Note: on some Cisco switches you must "shutdown" VLAN 1 (the default
VLAN) before you can enable any other VLAN's on the switch. This doesn't
really shutdown the default VLAN - it still carries any general network
traffic.

So now your switch has multiple (logical) networks setup inside it. How
does it know which VLAN to use for what traffic?
Typically one of the VLANs (Vlan 1 for Cisco) is the default. This is
the VLAN used by any non-tagged traffic. 

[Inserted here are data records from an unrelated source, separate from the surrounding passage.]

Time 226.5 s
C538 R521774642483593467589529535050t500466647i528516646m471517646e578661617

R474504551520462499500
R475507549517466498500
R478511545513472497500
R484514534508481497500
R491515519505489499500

If you want to move VoIP traffic across a different VLAN, then you have
to setup a VLAN for Voice. Typically we use VLAN 10 for VoIP. You setup
a VLAN 10 on the switch, and you program all the switch ports to look
for VoIP packets (traffic using ports typical of Voice traffic or tagged
as voice) and send them to VLAN 10. Now, if a VoIP packet passes into
the switch through one of the programmed switch ports, it will
automatically be placed on the internal VLAN 10 network - separate from
the default VLAN 1 network.

Now here is the tricky part... The traffic flows fine over the switch
(it probably would even without VLANs, heck it's a gigabit switch!) and
now it exits to a router. If the router treats VLAN 1 (ordinary data)
and VLAN 10 (voice data) as the same, then you have the same problem as
before - the voice packets get stuck queuing up behind the data packets.
But if your router gives VLAN 10 packets priority, while stuffing VLAN 1
packets into a buffer and making those wait, then the VoIP packets get
to where they need to be without a time-killing delay.

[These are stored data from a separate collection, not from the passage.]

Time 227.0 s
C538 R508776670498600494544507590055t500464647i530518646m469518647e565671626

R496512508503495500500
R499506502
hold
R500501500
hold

If your RedHat server is the router on a network doing Voice and Data,
then you will want to setup a priority queuing-buffer that processes
VLAN 10 packets; or in this case, packets that come in via interface
eth0.10

Normal data traffic would be handled by interface: eth0.1

Remember that both interfaces are on separate networks. They will each
need their own IP information. As an example:

=== ifcfg-eth0.10 ===
  DEVICE=eth0.10
  BOOTPROTO=static
  HWADDR=00:08:02:DF:89:4A
  IPADDR=192.168.10.1
  NETMASK=255.255.252.0
  NETWORK=192.168.10.0
  ONBOOT=yes
  TYPE=Ethernet
  VLAN=yes

=== ifcfg-eth0.1 ===
  DEVICE=eth0.1
  BOOTPROTO=static
  HWADDR=00:08:02:DF:89:4A
  IPADDR=192.168.1.1
  NETMASK=255.255.252.0
  NETWORK=192.168.1.0
  ONBOOT=yes
  TYPE=Ethernet
  VLAN=yes

Note: you *cannot* put a "GATEWAY=" statement in these files. There can
only be one default route. The "GATEWAY=" can go in your
/etc/sysconfig/network file.
If you want to route the networks to different places, you will have to
setup routing statements for each network......but that is different
post that I made a couple of months back.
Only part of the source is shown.